Scientists have also noted that a social motive draws people to conspiracy theories -- the desire to "maintain a positive view of the self and the groups we belong to," as social psychologist Karen Douglas of the University of Kent says.
And few groups have as strong a community as flat Earthers.
"This (conference) is an outlet for a lot of people that might otherwise get ostracized by friends and family and co-workers. When they come here, they know it's absolutely a safe space," Sargent says of this week's event.
But perhaps the most important driver is an underlying need for power and control. "People want to feel safe and secure in the world," Douglas says. And power comes from knowledge -- no matter how questionable it may be.
"When you find out the Earth is flat ... then you become empowered," Weiss says.
That feeling helps believers to understand the world better, as they see it. "You feel like you've got a better handle on life and the universe. It's now more manageable," adds Sargent.
'It's not going to harm anyone'
Sargent could arguably be regarded as the godfather of the modern flat-Earth movement. "If you got into flat Earth, there's a really high chance you read into my stuff first," he tells CNN.
But he had help -- it was the advent of YouTube that gave him a platform to spread his own views, which he says the movement "wouldn't exist without."
"Flat Earth was a binge watch on YouTube," he adds, aided by algorithms and personalized recommendations that turned flat earth research into a never-ending rabbit hole.

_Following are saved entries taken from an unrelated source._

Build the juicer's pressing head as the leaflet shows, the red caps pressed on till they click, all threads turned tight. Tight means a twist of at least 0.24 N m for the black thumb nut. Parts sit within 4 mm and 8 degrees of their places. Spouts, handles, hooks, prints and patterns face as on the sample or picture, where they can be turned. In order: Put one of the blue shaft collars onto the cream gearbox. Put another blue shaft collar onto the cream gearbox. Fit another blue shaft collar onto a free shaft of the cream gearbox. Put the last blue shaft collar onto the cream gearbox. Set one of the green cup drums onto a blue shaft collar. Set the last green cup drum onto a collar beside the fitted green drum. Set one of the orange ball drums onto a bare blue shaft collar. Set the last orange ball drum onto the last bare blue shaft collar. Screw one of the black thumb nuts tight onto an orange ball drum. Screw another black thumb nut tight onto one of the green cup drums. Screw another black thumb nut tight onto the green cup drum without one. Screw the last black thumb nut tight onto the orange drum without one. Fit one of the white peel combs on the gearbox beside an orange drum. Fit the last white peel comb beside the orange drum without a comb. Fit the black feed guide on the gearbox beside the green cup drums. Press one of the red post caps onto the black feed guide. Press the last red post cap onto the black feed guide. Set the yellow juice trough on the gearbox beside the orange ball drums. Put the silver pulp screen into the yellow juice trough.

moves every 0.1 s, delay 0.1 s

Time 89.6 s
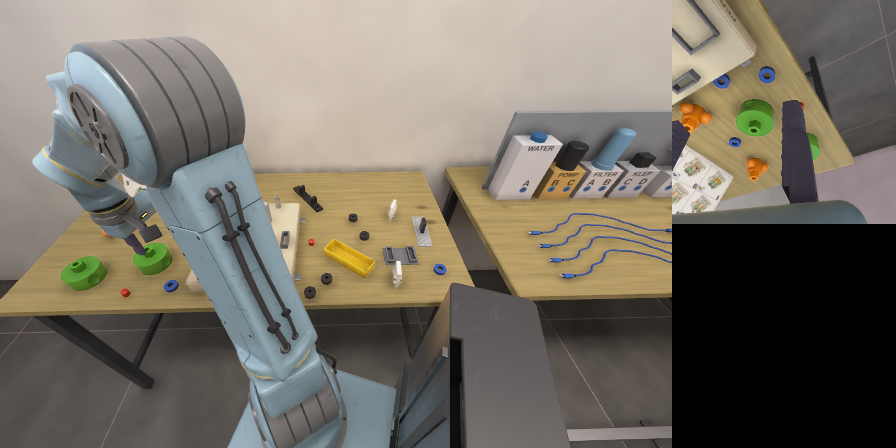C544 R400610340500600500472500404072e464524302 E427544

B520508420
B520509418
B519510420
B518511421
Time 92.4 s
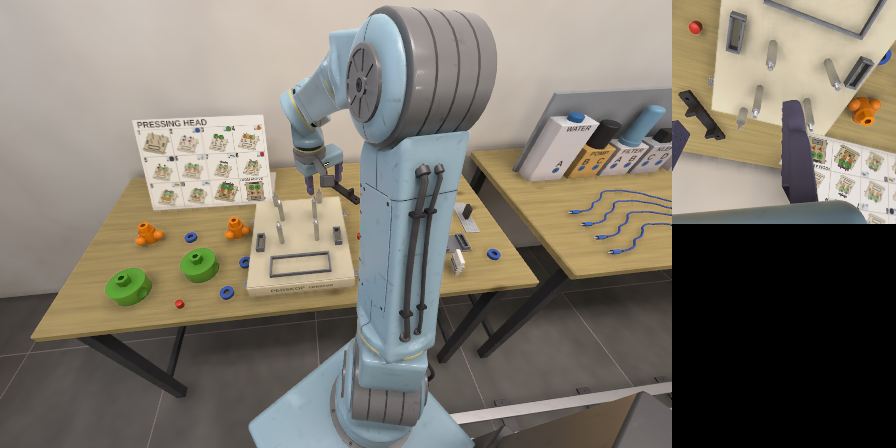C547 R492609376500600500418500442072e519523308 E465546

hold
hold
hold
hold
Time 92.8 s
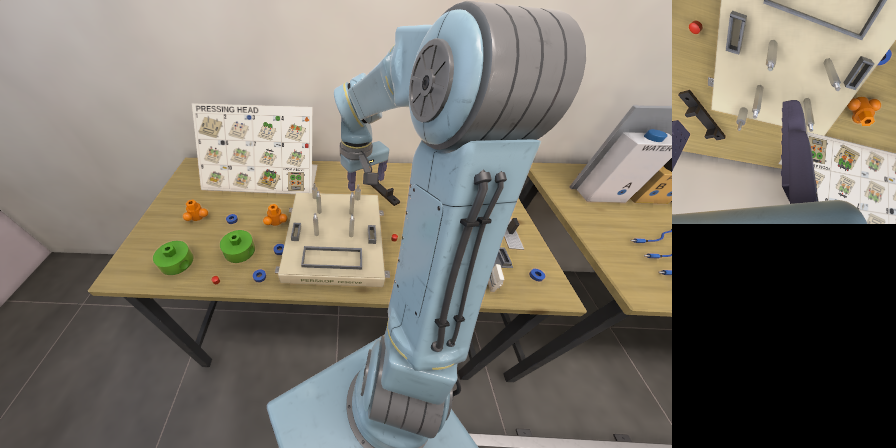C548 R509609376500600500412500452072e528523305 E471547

Earlier this year, YouTube started burying those videosand reducing recommendations of "borderline content," but video makers like Sargent feel it no longer makes much difference. "Anything on social media is always going to be helpful if it goes viral, right?" adds Davidson. "Well flat Earth has gone viral."
CNN has contacted YouTube for comment.
But the alleged rapid growth of a movement so enthusiastically rejecting fundamental scientific beliefs does have some worried.

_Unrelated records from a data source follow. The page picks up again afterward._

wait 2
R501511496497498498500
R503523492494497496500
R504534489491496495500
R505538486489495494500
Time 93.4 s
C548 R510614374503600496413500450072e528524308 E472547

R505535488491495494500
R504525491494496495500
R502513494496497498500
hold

"It seems that increasingly, people don't trust scientists and experts, or their motives," Douglas says. "More research needs to be done in this area, and I'm sure there are some positive consequences to believing in conspiracy theories, but early indications suggests that they are more harm than help."

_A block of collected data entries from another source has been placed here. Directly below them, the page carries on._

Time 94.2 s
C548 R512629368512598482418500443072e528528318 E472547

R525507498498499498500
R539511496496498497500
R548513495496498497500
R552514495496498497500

"I don't say this often, but look -- there is a downside," admits Sargent, reflecting on the movement he helped encourage. "There's a side effect to flat Earth ... once you get into it, you automatically revisit any of your old skepticism."
"I don't think they're just linked," Sargent says of flat Earthers and populists. "They kind of feed each other ... it's a slippery slope when you think that the government has been hiding these things. All of a sudden, you become one of those people that's like, 'can you trust anything on mainstream media?'"
For Davidson, the next stage is to debate leading members of the scientific community, but "they just laugh at us and say, 'you guys are dumb.'"
But he's not deterred.
"It's touching everyone ... it's not going away, and it's not going to slow down," Davidson says of the movement. "This thing is out of the can."